We took pictures and petted the drop bear for awhile at the park before heading back to Mandurah, me feeling that I'd just touched a real part of Australia.
And then, of course, we washed our hands.
Another afternoon we took Dan's mom and stepfather to the Peel Zoo in Pinjarra near Mandurah. There were tons of parrots there, in large aviaries you could walk through. A few of them took a liking to me and my shiny earrings and then wouldn't get off of me.
As we were preparing to leave this park, Marilyn started chatting with the owner, who had designed the zoo in Kunming, Yunnan province and some other animal parks in Southeast Asia.
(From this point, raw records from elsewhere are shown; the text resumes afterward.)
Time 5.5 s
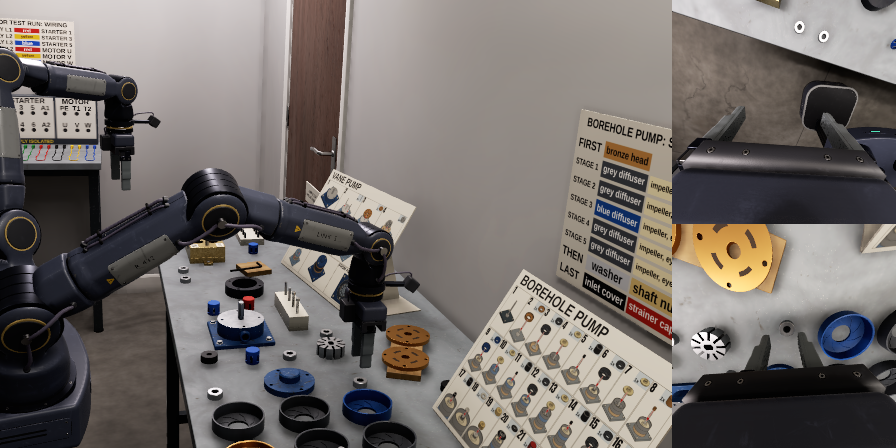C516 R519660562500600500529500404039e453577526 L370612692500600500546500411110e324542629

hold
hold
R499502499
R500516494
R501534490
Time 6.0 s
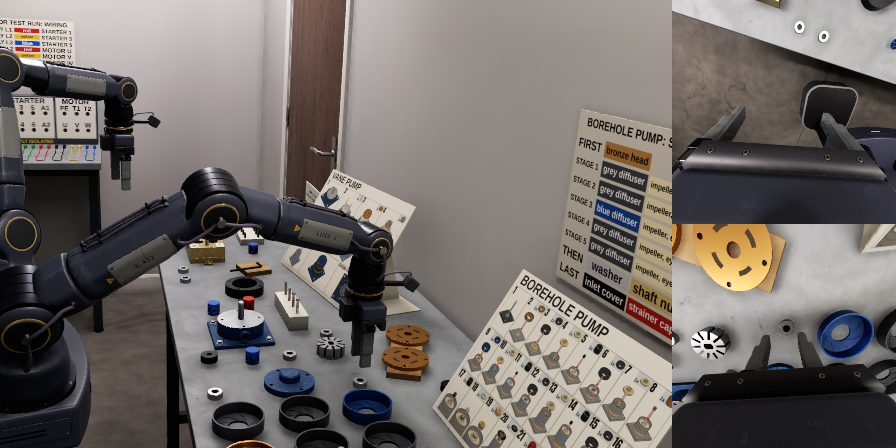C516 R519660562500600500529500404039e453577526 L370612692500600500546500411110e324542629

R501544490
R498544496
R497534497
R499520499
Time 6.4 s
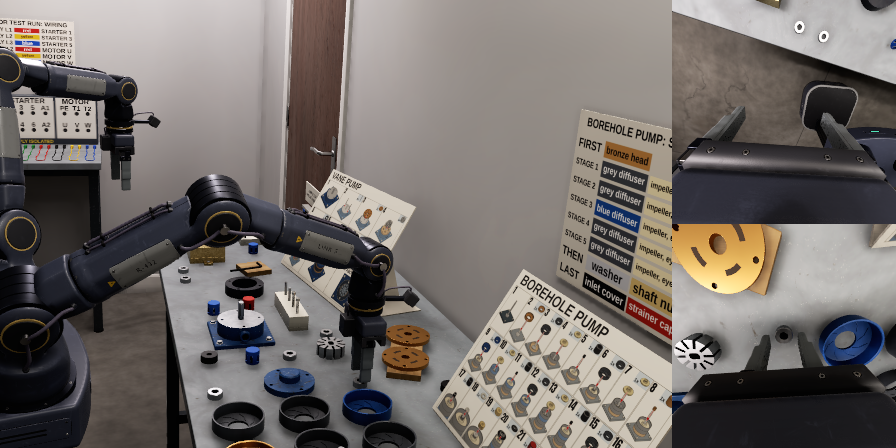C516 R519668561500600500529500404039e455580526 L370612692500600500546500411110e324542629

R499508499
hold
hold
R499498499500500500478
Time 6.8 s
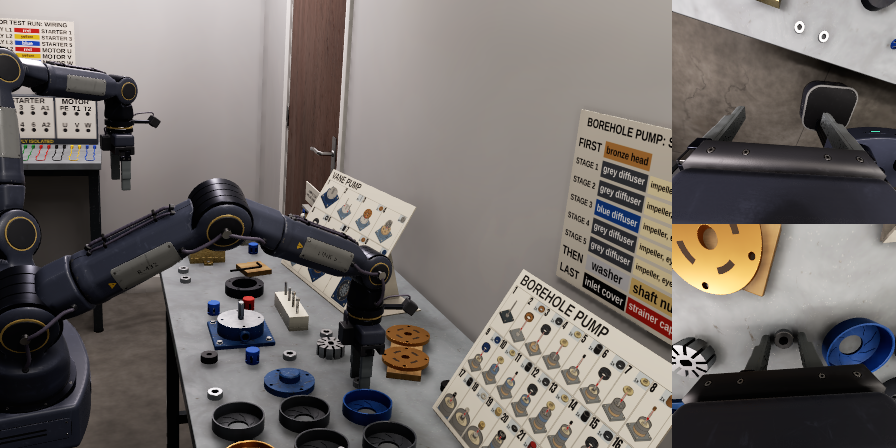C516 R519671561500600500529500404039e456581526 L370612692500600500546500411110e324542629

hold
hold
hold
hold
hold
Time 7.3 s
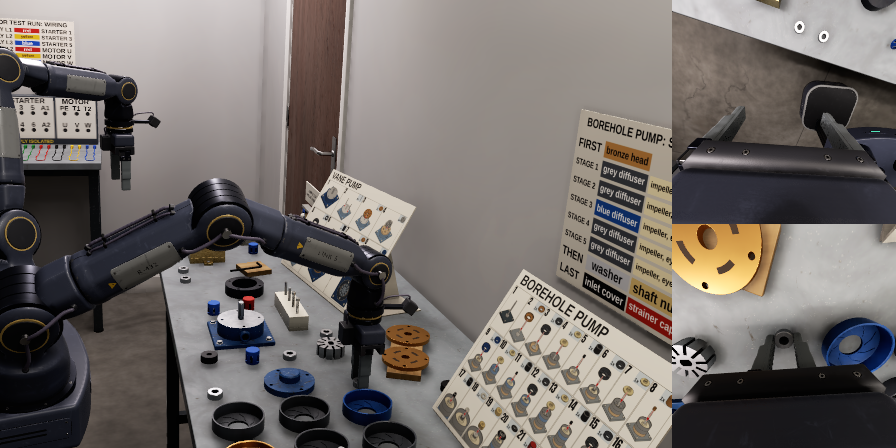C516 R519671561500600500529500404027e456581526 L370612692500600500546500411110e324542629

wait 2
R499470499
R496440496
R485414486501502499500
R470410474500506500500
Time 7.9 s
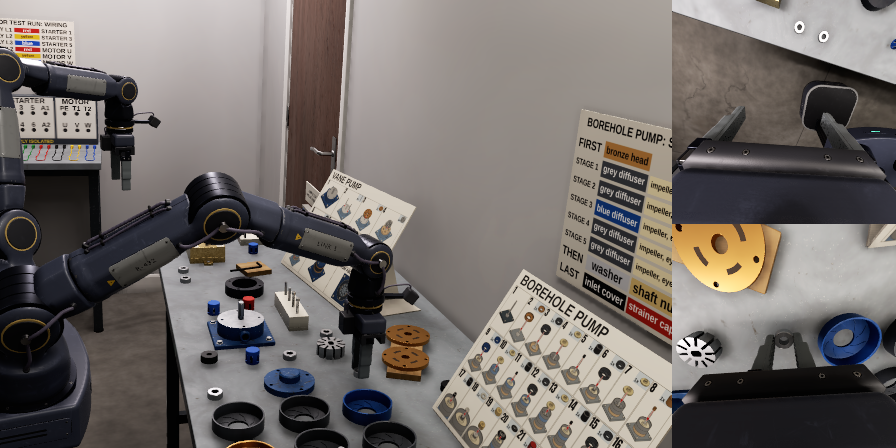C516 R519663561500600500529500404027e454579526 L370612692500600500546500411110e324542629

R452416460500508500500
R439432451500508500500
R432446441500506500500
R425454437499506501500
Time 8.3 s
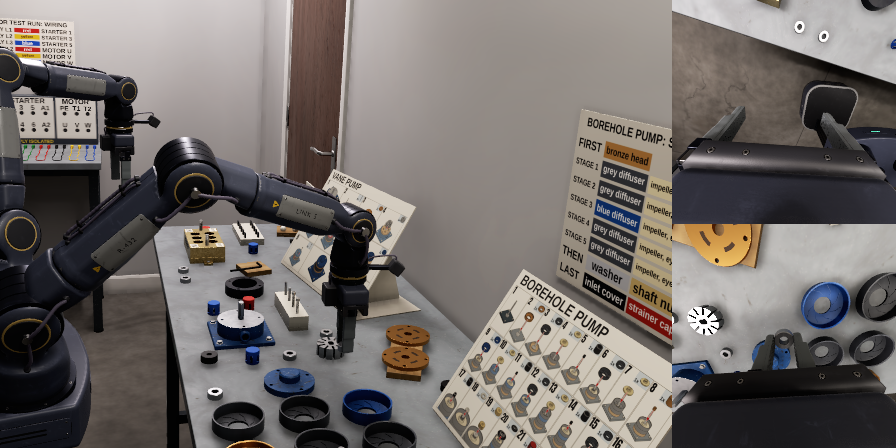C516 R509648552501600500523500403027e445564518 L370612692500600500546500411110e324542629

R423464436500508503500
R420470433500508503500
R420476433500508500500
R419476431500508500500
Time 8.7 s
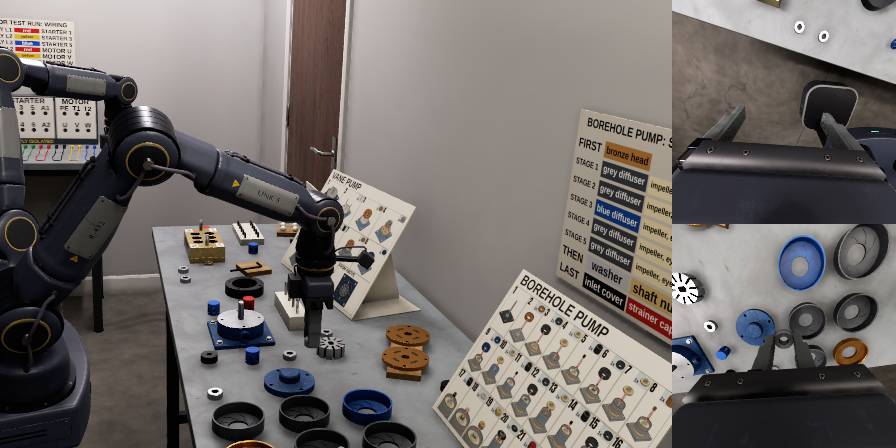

We remember the Kunming Zoo from our visit in 2006 mostly from the line for the toilets and the fact that the day after we looked at the tiger during photo time and discussed paying 10 yuan to go pet him, it broke free and killed a person at the zoo.
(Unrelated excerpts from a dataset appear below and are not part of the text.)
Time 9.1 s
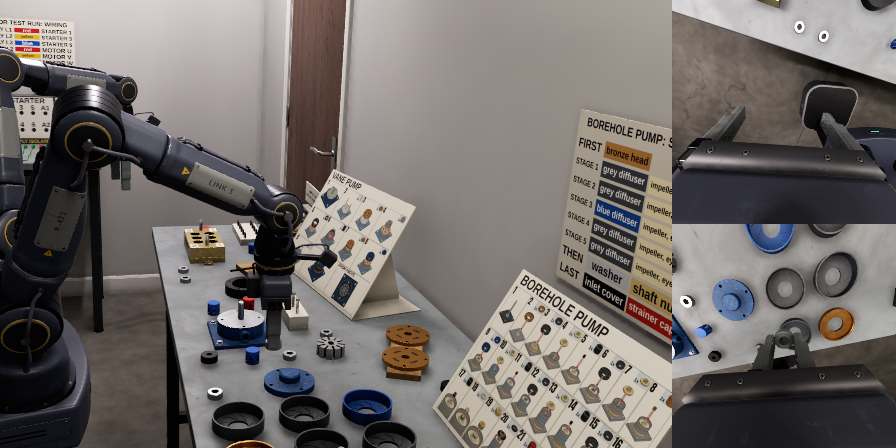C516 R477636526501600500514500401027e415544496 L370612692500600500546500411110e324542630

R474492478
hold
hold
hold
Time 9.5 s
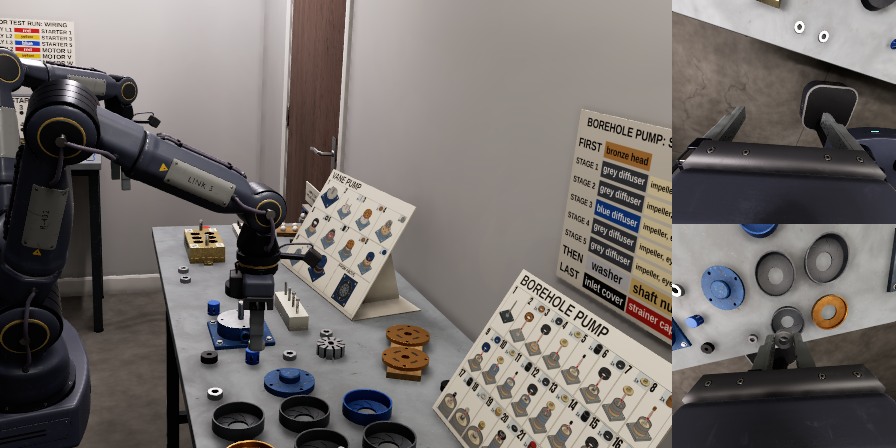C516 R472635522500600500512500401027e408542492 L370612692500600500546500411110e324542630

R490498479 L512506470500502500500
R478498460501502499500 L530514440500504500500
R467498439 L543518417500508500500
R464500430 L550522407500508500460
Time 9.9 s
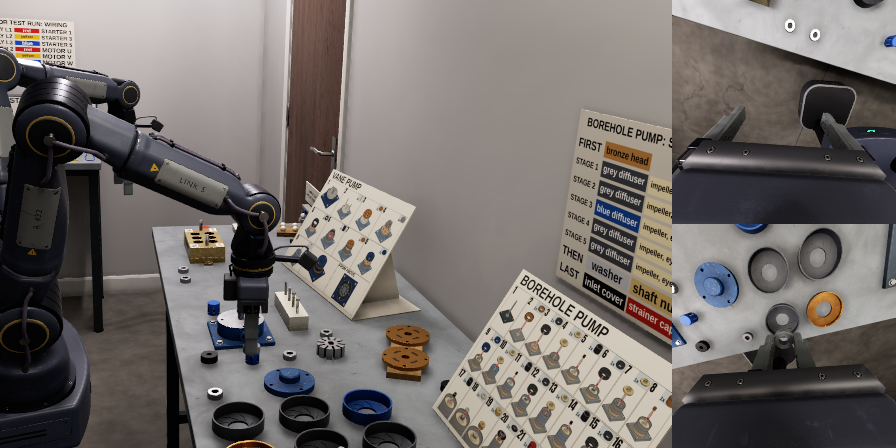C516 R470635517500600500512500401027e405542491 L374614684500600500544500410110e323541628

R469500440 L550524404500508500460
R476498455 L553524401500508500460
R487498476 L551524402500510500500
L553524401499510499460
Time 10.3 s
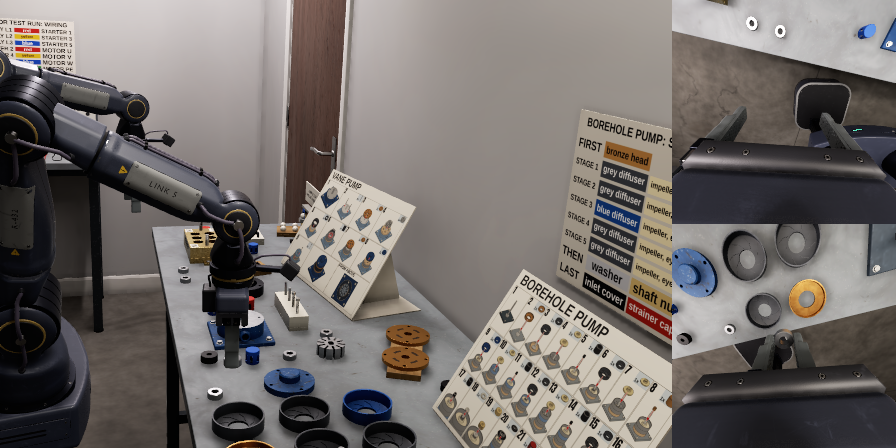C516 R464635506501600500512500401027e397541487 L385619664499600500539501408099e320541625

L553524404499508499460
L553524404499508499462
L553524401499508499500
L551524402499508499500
We also spent some time with Dan's brother and 4-year-old niece and went with them to the Perth Zoo and the local sea aquarium, AQWA. The zoo was good, a nice leafy place to visit on a hot day with a good selection of animals, including a nice Australian section where kangaroos and lots of birds run freely over the paths. The aquarium was also an interesting stop. They had a good selection of colorful fish, an exhibit on Australia's famous poisonous fish and animals and a pool for touching some of the non-poisonous ones that really captured Brittney's attention.